Better to make gradual long term changes to your diet. Follow simple rules such as getting protein into every meal. Protein controls your appetite long term whereas many carbs often ony fill you up short term. For example, have a bowl of sugary cereal for breakfast and you feel hungry an hour later. This however, is not an excuse for having lots of animal proteins which can contribute to an increase in your cholesterol and as most people realise is not be a healthy option

----------
  1. How to lose weight ? And how to find a long term solution? Fasting, living on lettuce leaves, diet pills or excluding entire food groups won't cut it in the long run, because it's just too hard. And the slowed metabolism, bingeing, and self-recrimination that follow can make a weight problem even worse.
  2. What are your challenges? - Losing weight and changing your shape for good depends on making some serious (but not unpleasant!) lifestyle changes. Is this you?
  3. Eat a nutritious diet - First and foremost, the daily food plan should provide all the nutrients the body needs to thrive, including plenty of protein, at least five servings of fruits and vegetables, 25-30 grams of fibre and 6-8 glasses of water.
  4. Healthy Breakfast? A perception that cereals and toast for breakfast is a healthy option? "Favourite cereals have more sugar than doughnuts" Do you have a carb based breakfast or skip breakfast?
  5. Spread Our Daily Food Intake- Eating 3 meals and 1-3 snacks(depending on height/weight/how active/resting metabolic rate) each day is key, as skipping meals or waiting too long before eating can slow the metabolism, lower blood sugar levels, and increase the risk of bingeing on unhealthy foods.
  6. Each Meal Contains Protein- Eating protein with every meal or snack helps slow the rise and fall of blood sugar and reduce hunger cravings. Soy protein is an excellent choice because it's a high-quality protein that's low in fat and calories. It also has a low glycemic index, which means it won't trigger a sharp increase and decrease of blood sugar. Recent studies have also shown that soy protein helps reduce hunger and extend the period of feeling “full.” And, the FDA states that 25 grams of soy protein per day, with a diet low in saturated fat and cholesterol, may reduce the risk of heart disease.
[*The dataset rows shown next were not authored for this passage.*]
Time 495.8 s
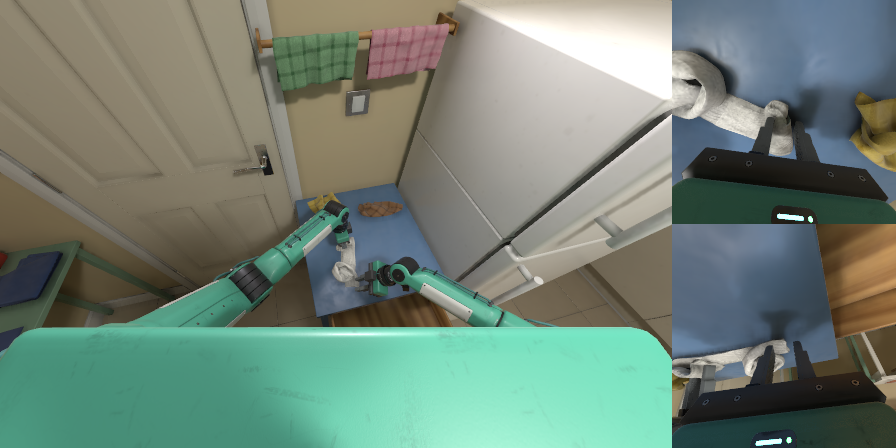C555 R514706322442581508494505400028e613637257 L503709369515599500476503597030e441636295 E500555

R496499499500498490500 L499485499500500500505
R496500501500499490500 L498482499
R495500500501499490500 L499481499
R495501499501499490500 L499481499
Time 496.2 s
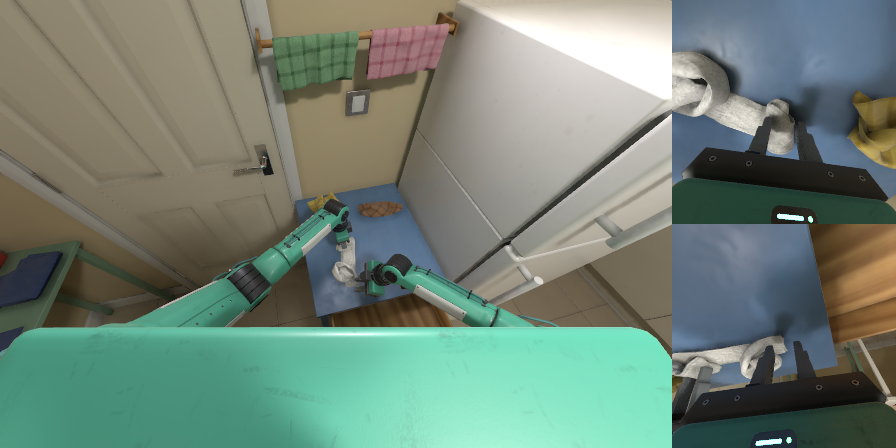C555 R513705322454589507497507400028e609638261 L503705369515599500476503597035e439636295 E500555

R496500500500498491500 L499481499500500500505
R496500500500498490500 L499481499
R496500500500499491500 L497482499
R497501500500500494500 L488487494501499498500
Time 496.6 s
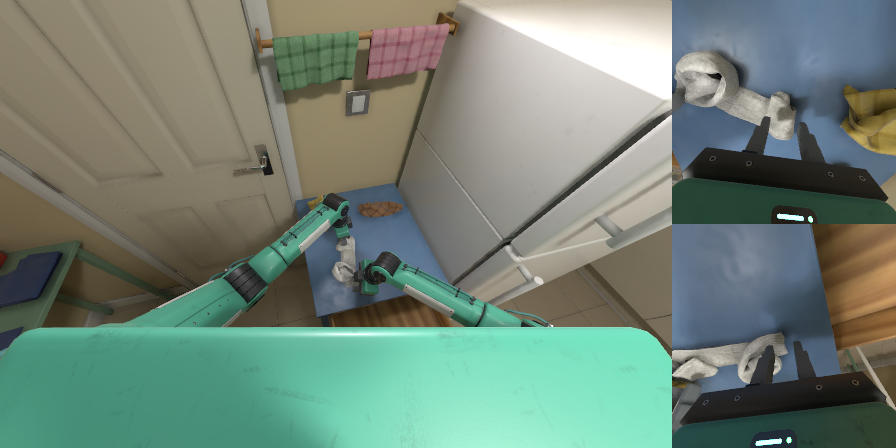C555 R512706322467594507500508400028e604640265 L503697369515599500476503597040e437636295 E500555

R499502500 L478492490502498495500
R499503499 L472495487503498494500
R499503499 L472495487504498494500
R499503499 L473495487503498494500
BBC Programme about the science of losing weight - practical demonstrations on the value of getting protein into every meal
  7. Get a Balance of Snacks between Fruit, Protein and Vegetables  - Examples of protein snacks include a boiled egg, plain yogurt, soy nuts, protein bars. Examples of vegetable snacks include cherry tomatoes and  baby carrots, celery, peppers with hummus. And for fruit, see some top choices here. Avoid / limit the carb based snacks such cereal bars, rice cakes, biscuits, crisps etc. "My diet had been almost all carbs I had no nutrition going into my body"
  8. Eat more soy and soy isoflavones - To receive the full benefits of soy isoflavones, a health expert panel advocates 160 mg a day, which is approximately the amount contained in 6 glasses of soy milk or 6 servings of tofu. But that's a lot to swallow, and may add an extra 24 grams of fat to the diet! Taking isoflavone pills may sound like a good idea, but they don't work as well as natural isoflavones combined with soy protein and may interfere with mineral absorption.
  9. Trim the fat - Since fat is the most concentrated source of calories, eating too many fatty foods is a fast-track to weight gain. Easy ways to cut back on fat include using non-fat dairy products, fat-free salad dressing and margarine and lean meats whenever possible. Poultry, meats and fish should be skinned and trimmed of all visible fat before cooking. And of course fried foods, cream sauces, butter, gravy, full-fat cheese or dairy products and rich desserts should be cut back or eaten only occasionally.
  10. Practice enjoyable eating - Those who feel deprived won't stay with an eating plan for long, and completely cutting out favourite foods can backfire. A more flexible approach is needed. Most foods can be eaten sparingly and less often, or enjoyed in  healthier versions. The overall goal is to eat foods that play a dual role: good for the taste buds and good for the body.
  11. Watch portion size - Just adding an extra 1/2 cup of cereal, tablespoon of butter, extra ounce of meat and slice of bread to the daily diet can add up to about 320 extra calories. If done consistently, this could produce another pound of fat every 11 days! Using measuring cups and spoons and a small scale can help keep portions under control. Eat your evening meal off a smaller plate 10" plate v 12" plate.
  12. Exercise - No shape-up plan is complete without a good exercise component. Exercise helps boost the metabolism, tone the body and speed weight loss. It's also an effective anxiety buster, relieving muscle tension, burning up stress hormones and stimulating the release of endorphins. A brisk walk for 45 minutes a day can add up to another pound lost every 17 days.
  13. Drink plenty of water - The body needs at least eight 8-ounce glasses a day to wash away toxins, replenish lost fluids, prevent constipation, and reduce water retention or bloating. For best results, water should be sipped a little at a time throughout the day.
  14. Come prepared - One of the biggest reasons for diet crash-and-burn is the failure to plan for the unexpected. Keeping healthy snacks on hand, like a protein bar can keep blood sugar even and energy high, helping to stave off hunger and to avoid snacking on high calorie foods and late-night binges.
  15. Drinking a mini  protein shake or protein soup before a potentially diet-busting dinner, party or holiday celebration may save hundreds of calories. Protein helps to switch off hunger signals in our brain quickly. Having protein before other foods can help blunt your appetite! A little advance planning may make all the difference between a failed diet and the successful loss of many unwanted pounds. New Convenient and Portable Sachets
  16. Facing a meal high in fat? Then take Fibrebond 30 mins beforehand and as it assist in the emulsification of fat for digestion.  It attracts the bad saturated fats. It deals with the fats we eat, not what is already on the body!

Tips : Soy & Weight Loss

As we grow older and exercise less, the task of staying fit and trim becomes even more difficult. And while a sensible diet combined with exercise is still the best answer, new research suggests that soy can play a major role in helping you achieve your weight loss goals faster.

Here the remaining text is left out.